I looked him in the eyes now—and saw his world fall away into a pit of nothingness for a long three seconds before he recovered—rather well as it turned out. But his audition was coming to an end.

He said, "Right," and then he was stuck for a line. I jumped in with the name of the company where I had supposedly worked with his brother and fed him some gobbledygook about how we had probably met at an open house at the holidays a few years before.

"Right," he said again, and then all too quickly launched into his phony story about how he'd bought a used car two days before and the previous owner hadn't told him the gas gauge didn't work and he, alas, had run out of gas about an hour before and when he walked way-the-hell-uptown to a gas station, he'd found he didn't have enough money to buy gas and pay the exorbitant "ransom" they wanted for a deposit on a gas can.

There was no hint of a first-time illusion during this recitation. It came rushing out much too rapidly, without the pauses and irregularities of reality—or good acting. He was losing it after a promising start, probably because he was new at it, breaking it in after some other scam had run its unproductive course.

He had a lot of work to do. He had to link the early persona to the middle of the piece and then go for the bucks. He also had to have a tighter story, since any store that sells bottled water could have provided him with a cheap container for a gallon or half-gallon of gasoline. And most gas stations will take your driver's license for security.

He was about to say, "Do you think you can help me out? I'll mail you a check as soon as I get back to the house."

But I wouldn't let him. I held the initiative with a quick, "Where's Willie living these days? Still in Jersey?" This really threw him off balance. Maybe because I asked the question while again looking straight into his eyes.

"Yuh," he said quickly, with no trace of his earlier confidence.

"Nope," I said, "my friend Willie doesn't live in New Jersey." And then I ended it with, "I'm on to you. Nice try."

At which point, desperate to score on any level, he turned to my friend who had just come back out on the sidewalk and said to her with a true-to-life snarl (he wasn't acting), "Better not trust this guy. While you were in there, he couldn't keep his eyes off the girls out here."

"My only failing," I said, and she and I laughed.

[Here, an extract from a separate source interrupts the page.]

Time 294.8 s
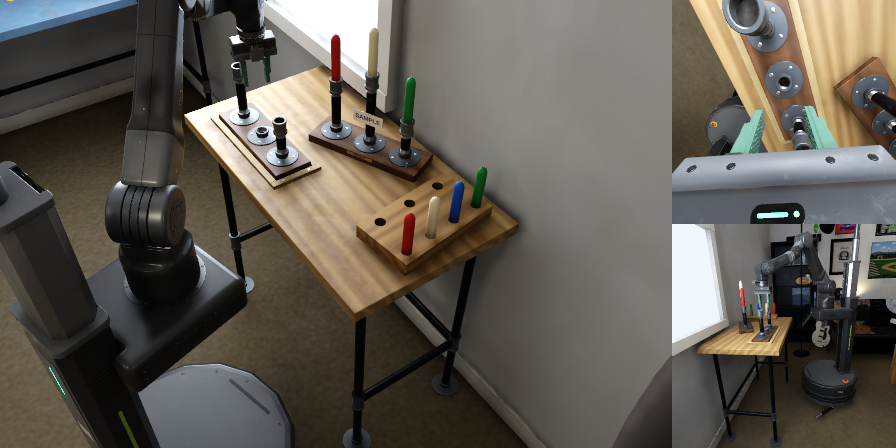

Later, an actor friend of mine told me he'd like to use the Six Degrees Con as an acting exercise to improve his improvisational skills. But fear of arrest kept that idea from becoming a reality. He's now waiting patiently for the next con artist to approach him. He's practiced a few dumb looks on me, which he's convinced are what these guys are looking for. We both wonder what twists there might be if the con is a woman.

I'm game for another go, in any case; only next time I'm going to try to borrow money off the perp—con the conner, you might call it. It could be the fastest way of getting rid of him, but I'm not sure that's what I want. More than likely, what I want is what my friend—and just about everybody wants—a tougher challenge that leads to a bigger part.

(Leo Vanderpot was in the audience at the Lincoln Center's production of John Guare's Six Degrees of Separation on the night the Gulf War of 1991 began, and he retains a memory of conflict about it—anger that the management allowed the performance to go on that night, and puzzlement at his willingness to be a member of their audience. His work has previously appeared here and in Palo Alto Review, Lynx Eye, Seattle Review, Mid-American Poetry Review, Kit-Cat Review, On the Page and California Quarterly. The Fall, 2002 issue of the South Dakota Review contains his story, "Round-Trip, Off-Peak." He played a very small role last summer in The Rhinebeck Theatre Society's production of Carousel. He lives about eighty miles upriver from the city.)